До последней минуты у меня было по горло работы; и вот наконец я отправилась в Монте-Карло праздновать свое сорокалетие. Но прежде я познакомилась с владельцем «Галери Лафайет» и попросила выставить мои духи в надежде, что множество новых заказов побудит Эрнеста Бо увеличить производство. Но хозяин «Галери Лафайет» объяснил мне, что такой «нюхач», как Бо, не сможет произвести достаточного количества даже для одного универмага. Он позвонил Пьеру Вертхаймеру, совладельцу «Парфюмериз буржуа», самой большой во Франции компании по производству духов и косметики. Вертхаймер заинтересовался и выразил желание помочь, и я вынуждена была ненадолго съездить в Лонгшан, где впервые встретилась с Боем, чтобы обсудить подробности соглашения. Перед отъездом я позвонила Бальсану и спросила его совета. В мире бизнеса он знал поголовно всех. Бальсан предупредил, чтобы с Вертхаймерами я держала ухо востро. Пьер Вертхаймер и его брат Поль были предприниматели агрессивного типа и свою империю сколотили, в частности, безжалостным отношением к людям, с которыми они делали бизнес, потому что, как сказал Бальсан, они евреи.
Меня не волновала их национальность, но, когда коренастый Пьер между криками, которыми он подбадривал своих чистокровных лошадей, сказал, что если я хочу изготавливать и продавать свои духи через его компанию, то мне надо с ними объединиться, я растерялась.
— Мы можем производить духи для вас, — сказал он, — но вы должны подписать контракт.
Я терпеть не могла всяких контрактов. И тут же вспомнила, что Бой, предостерегая меня от ошибок, говорил, что всегда надо сосредоточиваться только на том, что умеешь делать лучше всего, а в остальном обращаться к специалистам.
— Прекрасно! — отозвалась я. — Только вы не получите ни единой доли в моем бизнесе модной одежды, и я не позволю вам продавать под моим именем второсортный товар. Мне будет вполне достаточно десяти процентов с продаж. Что касается всего остального, я не хочу ни перед кем нести ответственность. И Бо будет производить мои духи до тех пор, пока я этого хочу.

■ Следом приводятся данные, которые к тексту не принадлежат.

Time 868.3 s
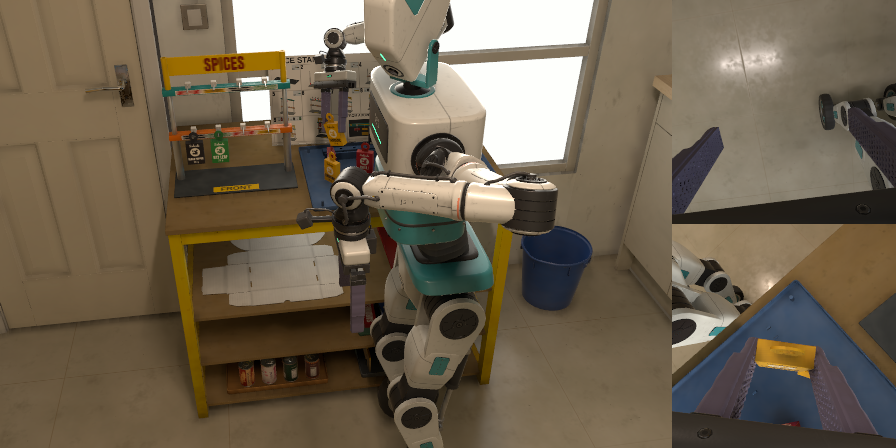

Вертхаймер согласился. Вернувшись в Париж с черновым вариантом контракта, я с головой окунулась в работу: надо было сделать заключительные штрихи в моей последней коллекции, куда входили облегающие платья из шелка и шерстяного крепа, отделанные бисером на груди, талии и бедрах. Я даже рискнула использовать украшения из искусственных драгоценных камней. Идея Дмитрия сослужила мне добрую службу, и я открыла мастерскую по производству ожерелий, подвесок и брошей с крупными камнями из стекла в византийском стиле и в стиле эпохи Возрождения, а также ожерелья из разноцветного жемчуга. Для пользы дела я и сама носила эти украшения, в том числе разные серьги — одну с белой жемчужиной, другую с черной, — браслеты с финифтью и мозаикой или в виде золотых монет на цепочке, что подчеркивало кажущийся бесформенным покрой моих платьев.
И вот я здесь, в Монте-Карло, в преддверии своего сорокалетия, в черном облегающем платье, причем в черном должна была быть только я одна — таково непременное условие приглашения, — на арендованной мною и украшенной фонариками яхте, слушаю музыку: для своего праздника я наняла целый оркестр. Пришли все мои знакомые, но немало и тех, кому просто очень захотелось попасть на празднование моего юбилея. А потом я собиралась отдохнуть в Монако, там, где обычно отдыхают и развлекаются богатые; полнолуние для меня предвещает удачу на предстоящий год, как в пошиве высококлассной одежды, так и в предприятии с духами.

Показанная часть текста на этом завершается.